Por que temer os dias maus e infelizes, quando a malícia dos perversos me circunda? Por que temer os que confiam nas riquezas e se gloriam na abundância de seus bens?

 

Ninguém se livra de sua morte por dinheiro nem a Deus pode pagar o seu resgate. A isenção da própria morte não tem preço; não há riqueza que a possa adquirir, nem dar ao homem uma vida sem limites e garantir-lhe uma existência imortal.

 

Morrem os sábios e os ricos igualmente; morrem os loucos e também os insensatos, e deixam tudo o que possuem aos estranhos.

 


Evangelho: Mc 9, 38-40
Quem não é contra nós é a nosso favor

 

Naquele tempo, 3Joãoo disse a Jesus: "Mestre, vimos um homem expulsar demônios em teu nome. Mas nós o proibimos, porque ele não nos segue". 39Jesus disse: "Não o proibais, pois ninguém faz milagres em meu nome para depois falar mal de mim. 40Quem não é contra nós é a nosso favor". Palavra da Salvação!

 

 

 

Comentando o Evangelho(1)
O fanatismo censurado

 

Os discípulos foram tentados a criar um circulo fechado em torno de Jesus. A intransigência de João é uma mostra da mentalidade que grassava no grupo dos seguidores do Mestre: só podia fazer o bem, em nome de Jesus, quem fosse abertamente membro do grupo. O Mestre recusou-se a compactuar com este modo de pensar.

 

O desconhecido fazia o bem em nome de Jesus, libertando as pessoas do poder do maligno, a exemplo do Mestre. Quem terá sido esta pessoa? O Evangelho não a identifica. Contudo, pode-se deduzir, a partir da afirmação do discípulo, que se tratava de uma pessoa cheia de fé em Jesus cujo nome invocava para expulsar os demônios. Não atribuía a si tal poder. Sentia-se movido a ser ministro da libertação, agindo em favor dos atribulados pelas forças do mal. Mostrava-se estar em plena comunhão com Jesus, uma vez que se colocara em aberto confronto como seu inimigo número um.

 

Estas características, detectadas na ação dessa pessoa desconhecida, era o que se exigia dos discípulos. Portanto, no seu anonimato, esse exorcista mostrava-se perfeitamente em comunhão com o Mestre. Teria sido ele beneficiado por Jesus e, como sinal de fé e gratidão, quis que outros participassem dos benefícios divinos com que ele próprio tinha sido agraciado?

 

O fanatismo exclusivista dos discípulos só podia ser censurado por Jesus. Quem dera houvesse muitos outros anônimos colocando-se a serviço da libertação!

 

 

Manuel G. Gonzáles e Adílio Daronch[1]

 

 

 

Padre Manuel Gomes Gonzalez nasceu em 29 de maio de 1877, em São José de Riberteme, Província de Fontevedra - Espanha. Foi ordenado sacerdote em 24 de maio de 1902 em Tui.

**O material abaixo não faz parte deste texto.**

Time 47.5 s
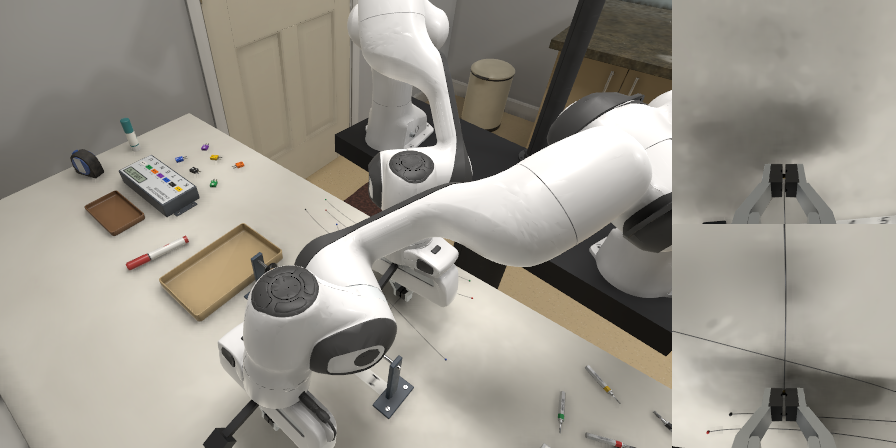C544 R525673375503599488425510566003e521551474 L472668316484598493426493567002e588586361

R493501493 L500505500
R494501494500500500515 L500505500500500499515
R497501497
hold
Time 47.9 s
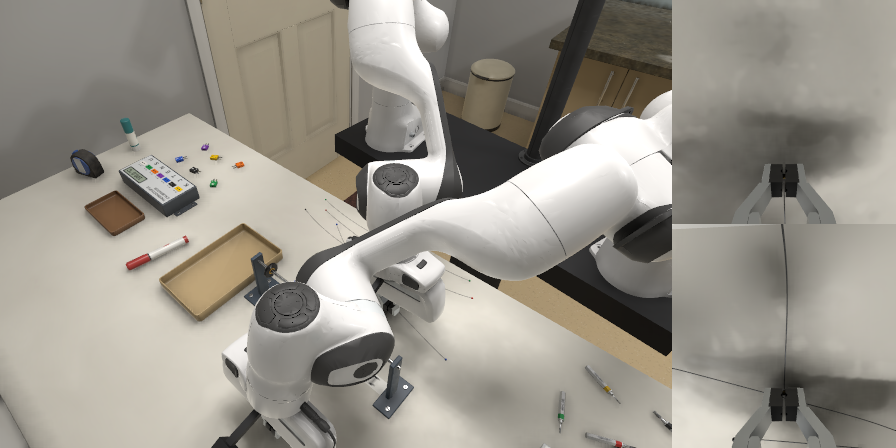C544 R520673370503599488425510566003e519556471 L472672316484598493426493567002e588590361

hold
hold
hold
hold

Em 1913, com grande espírito missionário e abertura de coração veio ao Brasil. Foi nomeado pároco da Igreja Nossa Senhora da Luz, em Nonoai, no Rio Grande do Sul. A 23 de janeiro de 1914, recebia a paróquia de Nossa Senhora da Soledade. Em 7 de dezembro de 1915, o bispo de Santa Maria - RS, Dom Miguel de Lima Valverde, nomeou Padre Manuel primeiro pároco da igreja Nossa Senhora da Luz, em Nonoai. Iniciando assim seu trabalho pastoral: organizou o Apostolado da Oração, a Catequese paroquial, o combate ao analfabetismo. Lutando com muitas dificuldades econômicas, reformou a igreja matriz.

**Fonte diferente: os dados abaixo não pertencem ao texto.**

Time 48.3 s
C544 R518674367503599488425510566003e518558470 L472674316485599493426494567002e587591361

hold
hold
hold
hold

Na páscoa de 1924, Padre Manuel recebeu carta do Bispo de Santa Maria, pedindo que fosse ao Regimento do Alto Uruguai, fazer a páscoa dos Militares e depois fosse até a colônia Três Passos, para atender aos colonos de origem alemã, que estavam esperando missa, batizados e a bênção do cemitério. Padre Manuel convidou o seu coroinha Adílio Daronch que o acompanhasse num longo itinerário pastoral, a serviço da Paróquia de Palmeira das Missões.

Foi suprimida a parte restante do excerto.